Opinion By Dr. Ouyang Hui and Ye Dongyan
Dr. Ou-Yang Hui is the Dean’s Distinguished Chair Professor of Finance, Associate Dean for EMBA and a Professor of Economics at Cheung Kong Graduate School of Business
Ye Dongyan is a researcher at the Financial Innovation and Wealth Management Research Center at Cheung Kong Graduate School of Business
As China struggles to contain the spread of COVID-19, everyone is wondering how this incident will impact the greater economy. Although there are still many uncertainties about the current crisis, to compare the repercussions of this virus with the SARS virus, which broke out in 2003, is optimistic. Back then, China’s share of the world’s GDP was 8.8%; now it’s 19.2%. China’s economy grinding to a halt will have massive impacts around the world.

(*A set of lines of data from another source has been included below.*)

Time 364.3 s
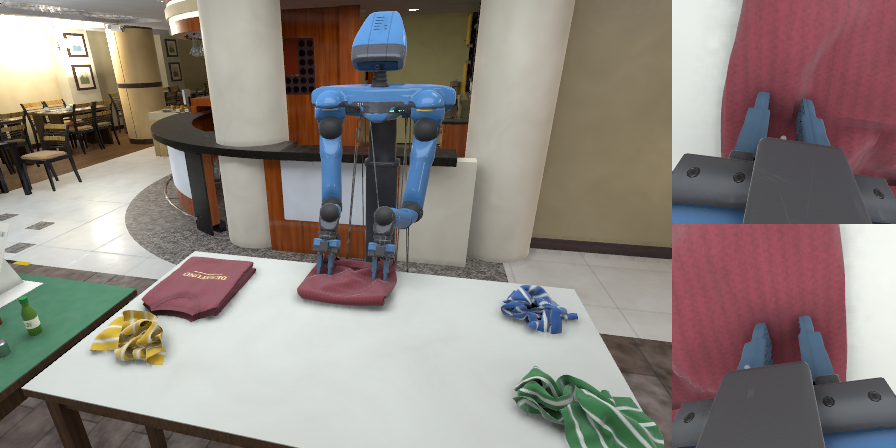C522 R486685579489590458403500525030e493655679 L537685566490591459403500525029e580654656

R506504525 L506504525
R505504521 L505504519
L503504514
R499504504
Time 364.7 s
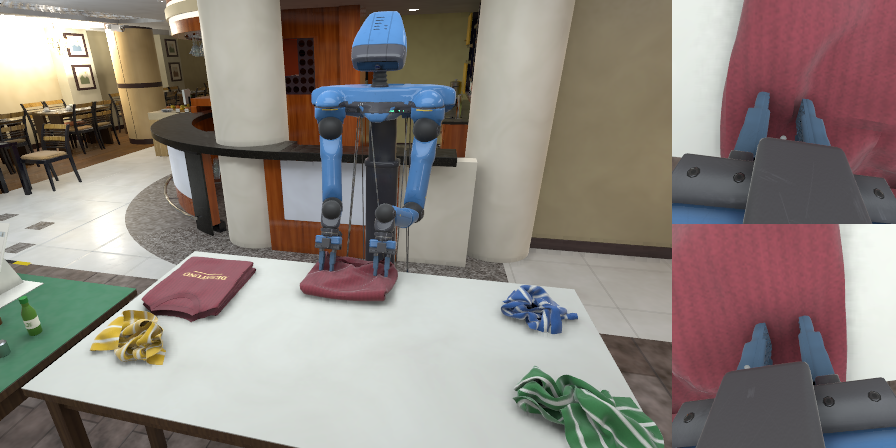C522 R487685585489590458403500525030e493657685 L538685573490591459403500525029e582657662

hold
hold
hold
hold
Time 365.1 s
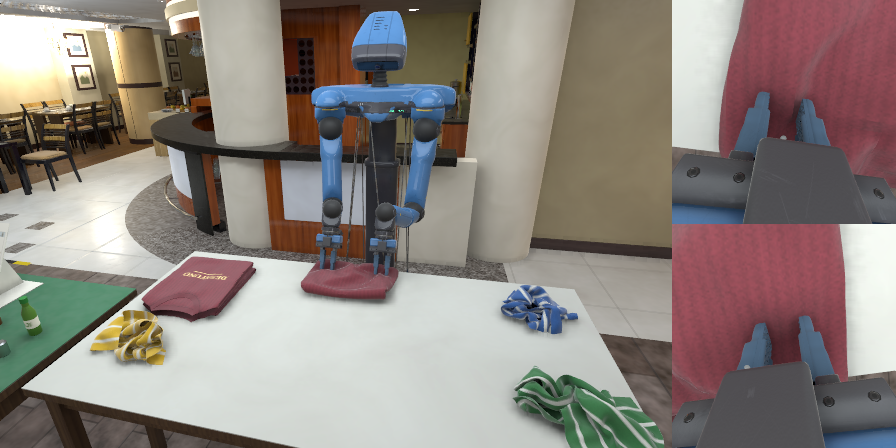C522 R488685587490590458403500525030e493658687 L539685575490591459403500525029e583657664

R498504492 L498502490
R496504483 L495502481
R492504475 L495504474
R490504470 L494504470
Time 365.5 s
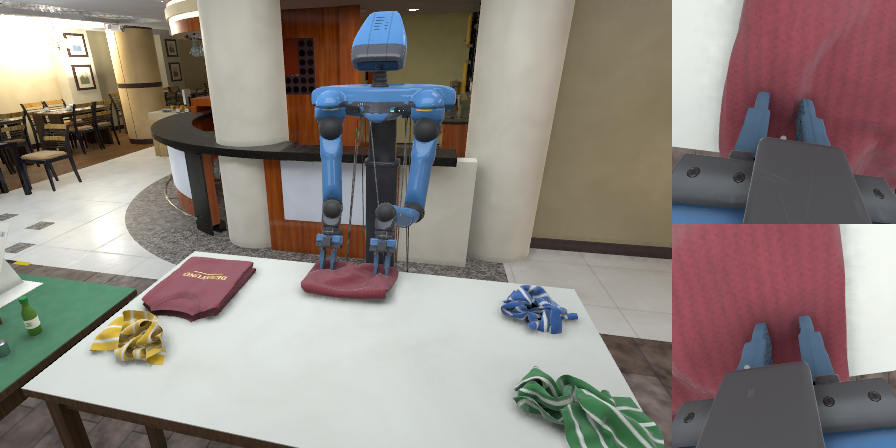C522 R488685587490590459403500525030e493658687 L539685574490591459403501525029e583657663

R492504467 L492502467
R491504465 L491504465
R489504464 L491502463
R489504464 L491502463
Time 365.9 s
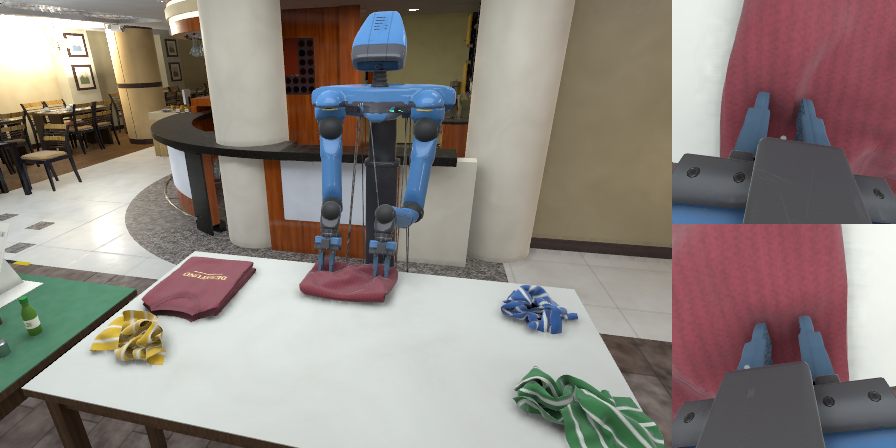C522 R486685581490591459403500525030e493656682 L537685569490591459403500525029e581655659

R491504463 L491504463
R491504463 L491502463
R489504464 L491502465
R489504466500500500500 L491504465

China’s growth rate and economic structure is very different now compared to 17 years ago. After SARS, China’s ended the year with a 10% GDP and an economy largely back on track roaring with full steam ahead. However, we are unlikely to see this type of recovery now. China’s economy has shifted down several gears from a manufacturing industry to a more service industry with a lower GDP in 2019 of 6.1% compared to 10.6% in 2010. The export to GDP ratio in 2003 was 26.4% so exports swiftly helped the country recover after SARS. However, in a post tariff-war climate, exports take on a smaller role in the economy, making China’s GDP target of 6% a hard goal to hit.
Economic activity has slumped since Lunar New Year, a festival that usually drives considerable growth in consumption and services, from tourism to entertainment. Moreover, workers have been trapped in their home after the holiday and prevented from returning to work for fear of the disease spreading further. This is something China has never experienced in the last 40 years of economic growth.

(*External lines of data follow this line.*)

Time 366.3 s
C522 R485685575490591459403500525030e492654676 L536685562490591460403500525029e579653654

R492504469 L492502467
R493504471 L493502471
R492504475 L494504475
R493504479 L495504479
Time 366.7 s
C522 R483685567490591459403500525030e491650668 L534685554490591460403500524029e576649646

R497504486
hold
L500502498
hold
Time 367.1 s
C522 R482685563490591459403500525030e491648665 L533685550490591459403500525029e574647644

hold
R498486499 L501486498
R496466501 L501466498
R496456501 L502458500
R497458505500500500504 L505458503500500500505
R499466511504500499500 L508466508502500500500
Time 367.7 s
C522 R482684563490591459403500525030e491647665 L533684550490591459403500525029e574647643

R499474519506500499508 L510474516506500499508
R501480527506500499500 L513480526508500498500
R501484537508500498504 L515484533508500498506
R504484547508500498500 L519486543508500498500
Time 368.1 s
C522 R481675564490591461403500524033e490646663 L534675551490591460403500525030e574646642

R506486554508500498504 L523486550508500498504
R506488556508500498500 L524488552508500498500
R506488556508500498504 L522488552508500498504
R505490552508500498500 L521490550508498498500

The profitability of companies during the SARS period was high and rising with industrial added value, ROA and ROE all high and rising, making it easier to recover from the crisis. Inflation was under 1% for most of 2003, compared to 5.4% inflation now. The food price index has risen as much as 20.6%. On top of this, companies and households are highly leveraged now than before. The M2 to GDP ratio was 161% in 2003 and 200% in 2019. Social financing to GDP has also grown from 132% in 2003 to 254% in 2019. Although there is limited room for maneuver, China can still cut benchmark interest rates even lower.
The government should urgently reduce taxes and expand investment in infrastructure, scientific research, environmental protection and healthcare, issue more money, cut interest rates, and protect equity markets. Stability of the stock markets can help reduce unbearable corporate leverage. Small and medium enterprises (SME) in particular need direct government support. Administrative fees should be suspended, and rent reduced or exempted. Tax rebates or deferred payments should be rolled out, as should subsidies for research and development.

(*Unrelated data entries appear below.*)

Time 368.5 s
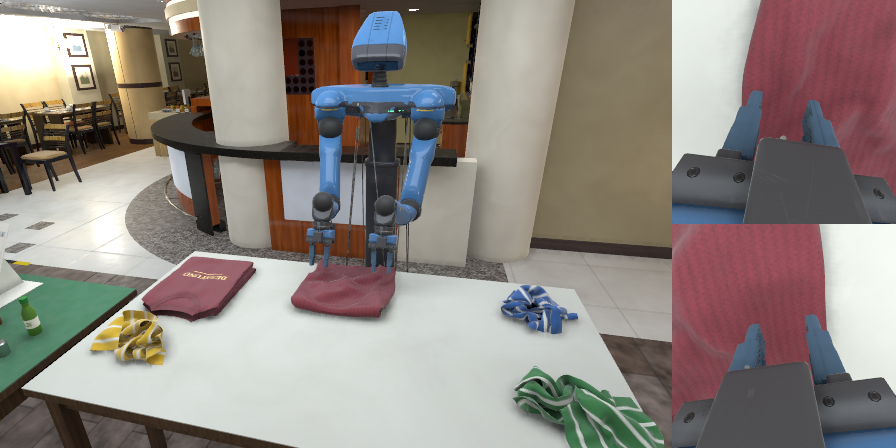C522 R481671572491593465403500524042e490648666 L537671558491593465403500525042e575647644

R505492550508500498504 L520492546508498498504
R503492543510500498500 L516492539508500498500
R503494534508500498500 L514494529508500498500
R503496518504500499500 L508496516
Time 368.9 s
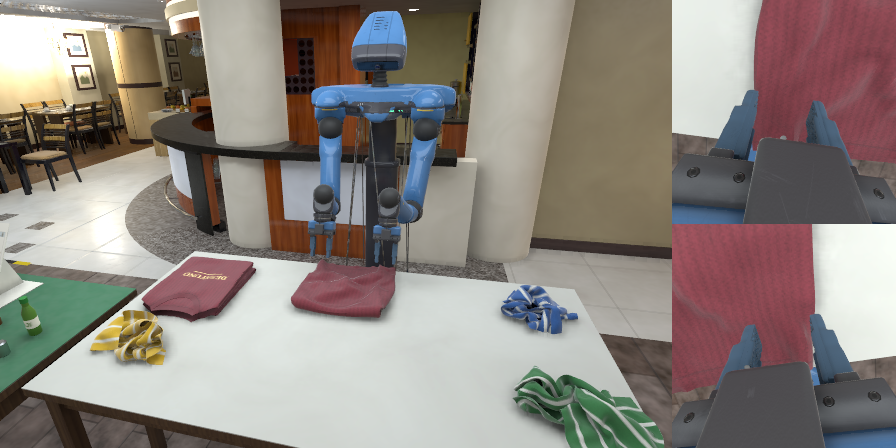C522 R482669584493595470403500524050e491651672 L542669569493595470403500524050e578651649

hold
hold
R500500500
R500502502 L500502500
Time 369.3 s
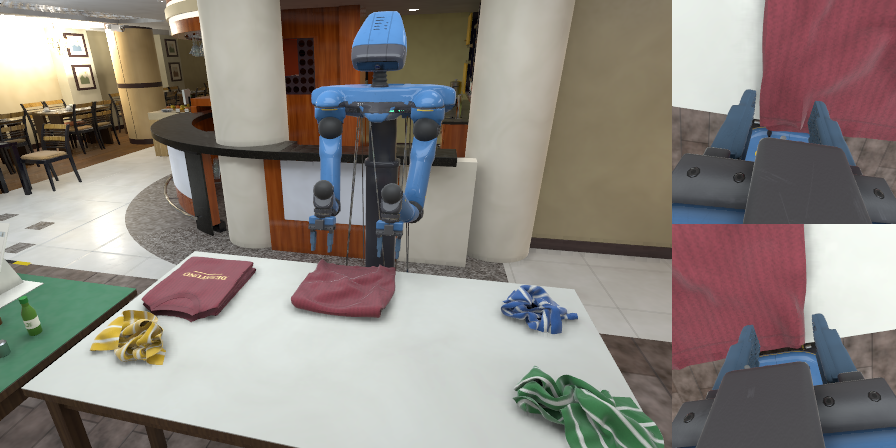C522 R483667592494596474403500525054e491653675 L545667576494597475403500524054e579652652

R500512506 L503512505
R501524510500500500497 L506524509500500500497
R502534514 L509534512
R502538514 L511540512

COVID-19 will have a greater impact than SARS, and recovery will likely take longer. To support companies, especially SMEs, no effort or expense should be spared. The government will need to adopt a larger and broader stimulus package than it did during SARS and even during the global financial crisis in 2008. If not, companies will go bankrupt, and large-scale unemployment will follow. This public health crisis could lead to a financial, economic, or even political crisis that would have global implications.